What it is
IMO is a chain of four cultures that captures the wild microbes already thriving in your local soil and multiplies them into a soil-building input. You catch them on rice (IMO-1), feed them sugar (IMO-2), bulk them up on rice bran (IMO-3), then blend them with your own earth (IMO-4). The microbes decompose organic matter into plant food and produce antibiotics, enzymes and lactic acid that suppress disease.
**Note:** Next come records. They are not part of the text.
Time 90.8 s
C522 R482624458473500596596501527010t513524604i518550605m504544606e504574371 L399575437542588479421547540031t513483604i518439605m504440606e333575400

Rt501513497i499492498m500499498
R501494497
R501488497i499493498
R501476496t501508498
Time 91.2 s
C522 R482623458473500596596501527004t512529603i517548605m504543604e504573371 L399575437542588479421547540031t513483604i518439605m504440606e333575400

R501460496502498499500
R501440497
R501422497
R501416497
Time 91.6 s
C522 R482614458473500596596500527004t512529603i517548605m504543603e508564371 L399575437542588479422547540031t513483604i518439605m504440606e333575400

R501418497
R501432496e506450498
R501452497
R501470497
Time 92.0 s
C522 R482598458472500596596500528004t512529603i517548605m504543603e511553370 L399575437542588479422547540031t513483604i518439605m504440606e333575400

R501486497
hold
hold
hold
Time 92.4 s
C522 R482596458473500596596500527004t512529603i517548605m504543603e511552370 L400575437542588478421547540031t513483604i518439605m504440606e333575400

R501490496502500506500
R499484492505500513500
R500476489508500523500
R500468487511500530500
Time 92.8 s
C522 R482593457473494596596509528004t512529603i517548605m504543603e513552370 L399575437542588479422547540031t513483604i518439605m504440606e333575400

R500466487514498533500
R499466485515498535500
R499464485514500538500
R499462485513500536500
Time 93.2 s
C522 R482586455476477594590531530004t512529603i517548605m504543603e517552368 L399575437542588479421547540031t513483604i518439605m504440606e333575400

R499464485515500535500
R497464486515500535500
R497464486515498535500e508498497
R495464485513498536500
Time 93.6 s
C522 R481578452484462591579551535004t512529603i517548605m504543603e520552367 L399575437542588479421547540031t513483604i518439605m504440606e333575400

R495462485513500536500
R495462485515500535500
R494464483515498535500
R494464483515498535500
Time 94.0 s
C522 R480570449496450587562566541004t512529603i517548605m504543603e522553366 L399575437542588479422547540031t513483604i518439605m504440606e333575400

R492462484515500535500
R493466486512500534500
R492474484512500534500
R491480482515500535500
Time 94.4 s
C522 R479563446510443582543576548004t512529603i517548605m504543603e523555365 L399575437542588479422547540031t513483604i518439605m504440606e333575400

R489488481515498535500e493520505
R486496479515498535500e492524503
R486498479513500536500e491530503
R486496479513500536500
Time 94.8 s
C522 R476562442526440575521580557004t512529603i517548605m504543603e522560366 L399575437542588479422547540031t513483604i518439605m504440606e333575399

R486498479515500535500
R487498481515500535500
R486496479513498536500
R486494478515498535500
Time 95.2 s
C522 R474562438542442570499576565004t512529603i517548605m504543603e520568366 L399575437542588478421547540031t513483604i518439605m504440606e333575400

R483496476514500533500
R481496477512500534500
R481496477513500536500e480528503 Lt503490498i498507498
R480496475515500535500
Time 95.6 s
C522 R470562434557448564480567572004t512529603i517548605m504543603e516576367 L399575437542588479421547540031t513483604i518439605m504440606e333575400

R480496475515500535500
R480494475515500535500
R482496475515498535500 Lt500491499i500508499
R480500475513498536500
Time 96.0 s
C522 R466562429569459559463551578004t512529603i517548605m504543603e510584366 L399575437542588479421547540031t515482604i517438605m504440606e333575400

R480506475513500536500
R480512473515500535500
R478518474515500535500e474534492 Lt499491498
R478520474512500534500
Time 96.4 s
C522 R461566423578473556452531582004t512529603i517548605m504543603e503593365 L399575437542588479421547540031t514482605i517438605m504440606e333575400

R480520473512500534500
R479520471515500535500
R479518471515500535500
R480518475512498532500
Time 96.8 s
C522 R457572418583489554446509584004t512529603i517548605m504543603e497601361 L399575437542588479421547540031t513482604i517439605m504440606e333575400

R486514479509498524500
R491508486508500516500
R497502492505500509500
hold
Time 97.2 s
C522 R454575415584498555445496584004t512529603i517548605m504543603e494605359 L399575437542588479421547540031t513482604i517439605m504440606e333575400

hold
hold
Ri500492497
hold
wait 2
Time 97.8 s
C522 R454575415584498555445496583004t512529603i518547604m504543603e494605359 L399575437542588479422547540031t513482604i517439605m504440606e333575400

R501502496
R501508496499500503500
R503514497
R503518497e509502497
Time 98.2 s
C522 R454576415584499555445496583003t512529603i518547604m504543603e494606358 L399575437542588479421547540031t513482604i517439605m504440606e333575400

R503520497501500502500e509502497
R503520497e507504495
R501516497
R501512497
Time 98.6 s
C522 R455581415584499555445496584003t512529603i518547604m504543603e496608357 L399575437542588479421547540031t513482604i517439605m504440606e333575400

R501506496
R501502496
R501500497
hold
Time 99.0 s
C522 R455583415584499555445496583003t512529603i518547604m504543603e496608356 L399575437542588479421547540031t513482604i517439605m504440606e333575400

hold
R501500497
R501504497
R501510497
On the Nutritive Cycle: IMO is a soil input and the backbone of Natural Farming. You don't feed the plant — you nurture the soil, and the soil nurtures the plant. IMO-4 conditions the ground; the earlier stages seed every compost and treatment.
When to use it
- Soil conditioning — spread IMO-4 to build fertile, healthy, disease-resistant ground.
- All stages — dilute NF inputs at 1:1000 to feed and maintain IMO diversity year-round.
- Diversity matters — collect from all four field directions, plus mountain, valley and sun/shade sites, to include the tough microbes.
Materials
- Wooden box (natural wood / bamboo / cedar), hard-cooked leftover rice, plain porous paper
- Jaggery — equal weight to IMO-1
- Rice bran, paddy straw, and a shaded soil floor
- Field soil, plus red fine soil from an anthill / termite mound; seawater
How to make it
- Catch IMO-1. Fill the box with rice under 3 inches deep, paper it, and set it in a forest for 3–5 days (2–3 days above 30°C). Move the microbe-covered rice to a clay jar.
- Feed IMO-2. Mix 1:1 with jaggery, cover, rest 3–5 days. Black mold means you waited too long.
- Bulk IMO-3. Dilute IMO-2 1:1000, mix into bran at 65–70% moisture, heap 30–40 cm, cover with straw. Turn at 40–50°C; after 5–7 days white spores form.
- Marry to soil (IMO-4). Blend IMO-3 1:1 with soil (half crop, half fresh), heap under 20 cm, cover 2 days.
Signs it worked / troubleshooting
- ✅ Good: white spore colonies and a pleasant, fragrant smell when finished.
- ⚠️ Heap over 70°C = nutrients lost to air → turn it to cool it down.
- 🚫 Black mold on rice = over-fermented → discard and recollect fresh.
How to store
Keep IMO-3 in ventilated jute or cloth bags on a bed of straw, stacked 3 layers high, shaded and cool — drying to 20–30% moisture just means the microbes are dormant. Re-wet IMO-4 to 65–70% with NF inputs just before use.